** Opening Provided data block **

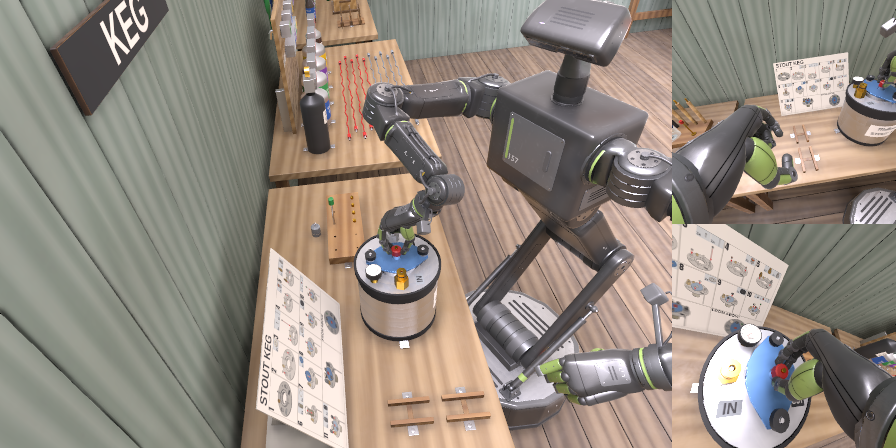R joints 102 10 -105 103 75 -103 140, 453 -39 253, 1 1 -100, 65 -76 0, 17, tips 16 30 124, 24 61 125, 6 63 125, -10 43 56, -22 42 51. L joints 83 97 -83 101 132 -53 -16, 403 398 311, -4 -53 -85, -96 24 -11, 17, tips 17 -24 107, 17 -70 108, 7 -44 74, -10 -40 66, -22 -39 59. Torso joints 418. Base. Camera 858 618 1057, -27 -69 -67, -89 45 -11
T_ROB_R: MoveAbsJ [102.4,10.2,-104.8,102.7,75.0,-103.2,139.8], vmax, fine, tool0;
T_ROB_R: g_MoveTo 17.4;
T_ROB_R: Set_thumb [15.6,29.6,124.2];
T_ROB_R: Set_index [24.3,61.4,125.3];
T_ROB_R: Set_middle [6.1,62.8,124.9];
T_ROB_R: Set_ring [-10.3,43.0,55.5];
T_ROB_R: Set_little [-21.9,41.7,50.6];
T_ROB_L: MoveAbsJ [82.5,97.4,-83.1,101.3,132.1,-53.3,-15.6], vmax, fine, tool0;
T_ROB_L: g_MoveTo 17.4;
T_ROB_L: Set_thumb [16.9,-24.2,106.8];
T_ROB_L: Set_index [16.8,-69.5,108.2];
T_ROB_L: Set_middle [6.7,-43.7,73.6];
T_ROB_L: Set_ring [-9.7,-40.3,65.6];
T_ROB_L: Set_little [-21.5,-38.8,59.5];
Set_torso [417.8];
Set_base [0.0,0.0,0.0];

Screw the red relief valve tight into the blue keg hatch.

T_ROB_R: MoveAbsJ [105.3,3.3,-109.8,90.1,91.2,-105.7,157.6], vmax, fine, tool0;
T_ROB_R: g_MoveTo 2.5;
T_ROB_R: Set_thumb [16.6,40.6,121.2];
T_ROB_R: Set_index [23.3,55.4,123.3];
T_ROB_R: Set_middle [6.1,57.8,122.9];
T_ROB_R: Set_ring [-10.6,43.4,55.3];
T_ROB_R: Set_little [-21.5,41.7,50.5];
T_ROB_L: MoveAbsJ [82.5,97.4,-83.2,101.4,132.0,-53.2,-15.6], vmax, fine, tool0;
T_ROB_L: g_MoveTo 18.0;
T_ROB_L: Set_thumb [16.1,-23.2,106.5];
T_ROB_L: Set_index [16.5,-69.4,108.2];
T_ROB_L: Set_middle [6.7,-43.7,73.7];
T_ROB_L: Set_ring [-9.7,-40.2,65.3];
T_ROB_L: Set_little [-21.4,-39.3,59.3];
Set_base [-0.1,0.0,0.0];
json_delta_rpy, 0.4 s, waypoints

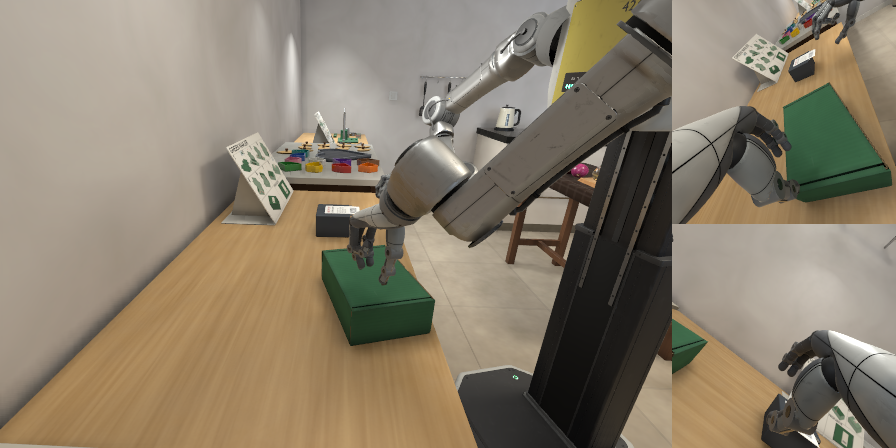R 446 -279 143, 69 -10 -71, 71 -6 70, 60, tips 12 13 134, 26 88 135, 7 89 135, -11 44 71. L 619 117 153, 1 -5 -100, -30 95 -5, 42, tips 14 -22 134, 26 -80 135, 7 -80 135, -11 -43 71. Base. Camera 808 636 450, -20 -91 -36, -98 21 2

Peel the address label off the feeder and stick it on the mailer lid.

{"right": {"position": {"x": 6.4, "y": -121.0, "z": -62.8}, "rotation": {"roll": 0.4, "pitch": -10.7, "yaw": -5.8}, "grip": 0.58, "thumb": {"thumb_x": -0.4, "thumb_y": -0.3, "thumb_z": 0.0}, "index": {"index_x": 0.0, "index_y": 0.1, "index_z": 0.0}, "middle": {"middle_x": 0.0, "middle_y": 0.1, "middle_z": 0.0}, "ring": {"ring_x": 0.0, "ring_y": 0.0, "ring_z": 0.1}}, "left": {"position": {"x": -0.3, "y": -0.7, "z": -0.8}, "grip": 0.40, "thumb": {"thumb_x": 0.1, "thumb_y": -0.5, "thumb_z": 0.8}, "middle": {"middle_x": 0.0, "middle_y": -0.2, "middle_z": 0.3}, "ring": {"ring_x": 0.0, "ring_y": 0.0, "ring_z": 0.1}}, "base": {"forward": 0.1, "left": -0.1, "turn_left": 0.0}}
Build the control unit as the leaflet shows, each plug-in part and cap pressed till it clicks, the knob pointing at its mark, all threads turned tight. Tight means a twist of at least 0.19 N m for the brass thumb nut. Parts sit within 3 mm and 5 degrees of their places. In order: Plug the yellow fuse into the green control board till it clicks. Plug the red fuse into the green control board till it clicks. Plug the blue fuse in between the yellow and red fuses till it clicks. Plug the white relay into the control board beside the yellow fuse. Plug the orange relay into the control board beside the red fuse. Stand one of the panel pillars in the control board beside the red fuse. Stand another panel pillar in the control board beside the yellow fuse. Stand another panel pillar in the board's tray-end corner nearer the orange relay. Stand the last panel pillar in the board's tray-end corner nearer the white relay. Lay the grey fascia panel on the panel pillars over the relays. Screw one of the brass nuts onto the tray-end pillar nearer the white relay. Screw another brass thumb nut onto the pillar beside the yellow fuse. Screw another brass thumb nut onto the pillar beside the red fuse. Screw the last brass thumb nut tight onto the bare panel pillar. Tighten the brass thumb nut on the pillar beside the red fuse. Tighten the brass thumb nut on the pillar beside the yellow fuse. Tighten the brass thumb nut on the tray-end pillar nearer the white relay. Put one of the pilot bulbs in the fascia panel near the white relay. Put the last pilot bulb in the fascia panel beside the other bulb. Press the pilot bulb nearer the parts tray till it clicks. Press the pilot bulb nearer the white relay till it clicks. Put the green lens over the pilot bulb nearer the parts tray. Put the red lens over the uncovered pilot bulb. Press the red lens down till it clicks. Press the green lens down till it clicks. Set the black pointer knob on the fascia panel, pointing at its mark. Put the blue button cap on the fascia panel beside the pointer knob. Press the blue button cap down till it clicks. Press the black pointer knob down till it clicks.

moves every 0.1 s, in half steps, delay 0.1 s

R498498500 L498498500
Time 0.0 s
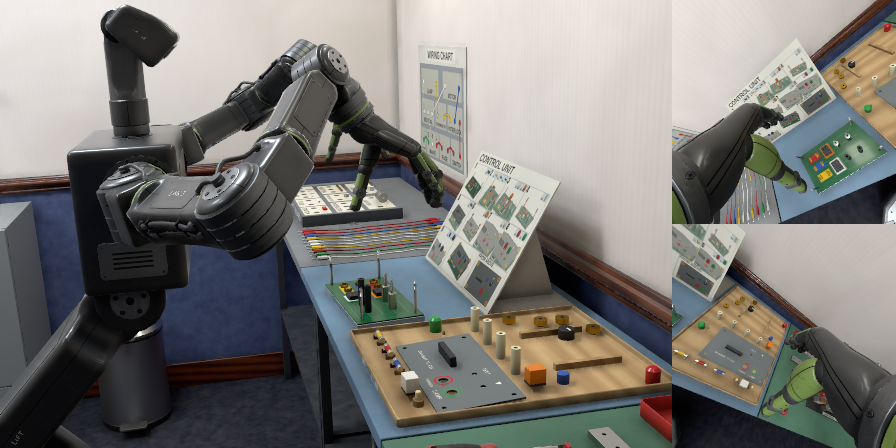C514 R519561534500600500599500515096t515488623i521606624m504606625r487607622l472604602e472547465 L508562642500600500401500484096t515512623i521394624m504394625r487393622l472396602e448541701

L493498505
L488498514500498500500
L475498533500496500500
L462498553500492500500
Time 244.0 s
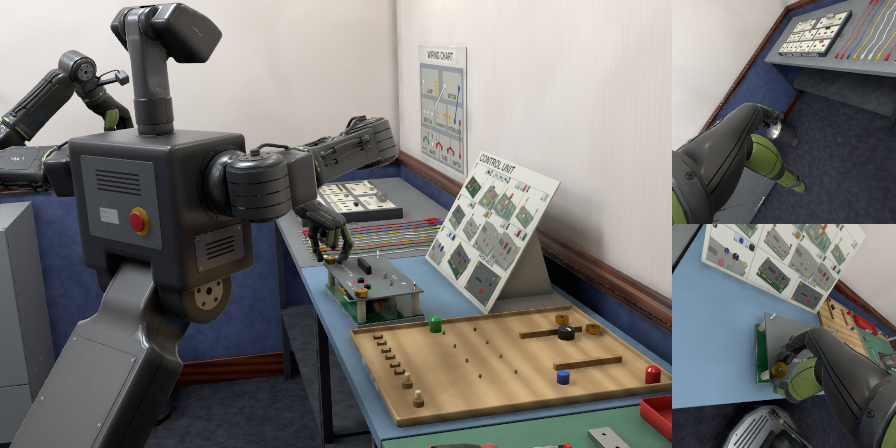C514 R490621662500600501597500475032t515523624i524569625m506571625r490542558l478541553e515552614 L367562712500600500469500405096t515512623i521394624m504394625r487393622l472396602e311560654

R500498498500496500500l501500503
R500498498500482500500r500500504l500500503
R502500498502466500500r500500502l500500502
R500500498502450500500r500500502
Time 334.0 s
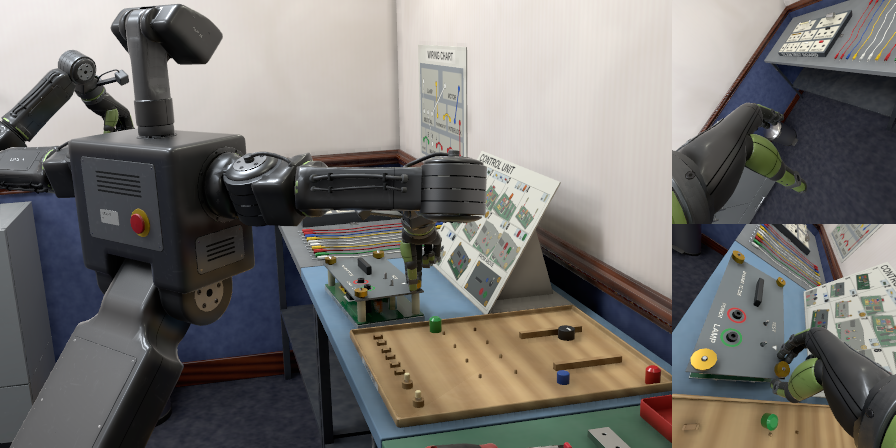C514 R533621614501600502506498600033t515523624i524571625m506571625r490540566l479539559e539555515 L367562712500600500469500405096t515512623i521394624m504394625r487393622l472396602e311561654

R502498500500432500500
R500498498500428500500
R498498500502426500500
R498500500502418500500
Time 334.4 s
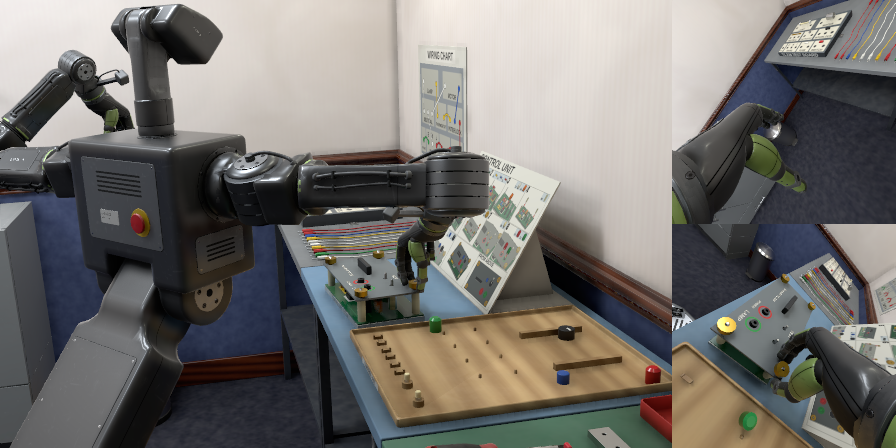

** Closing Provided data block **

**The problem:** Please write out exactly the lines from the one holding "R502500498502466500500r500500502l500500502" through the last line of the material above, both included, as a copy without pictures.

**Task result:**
R502500498502466500500r500500502l500500502
R500500498502450500500r500500502
Time 334.0 s
C514 R533621614501600502506498600033t515523624i524571625m506571625r490540566l479539559e539555515 L367562712500600500469500405096t515512623i521394624m504394625r487393622l472396602e311561654

R502498500500432500500
R500498498500428500500
R498498500502426500500
R498500500502418500500
Time 334.4 s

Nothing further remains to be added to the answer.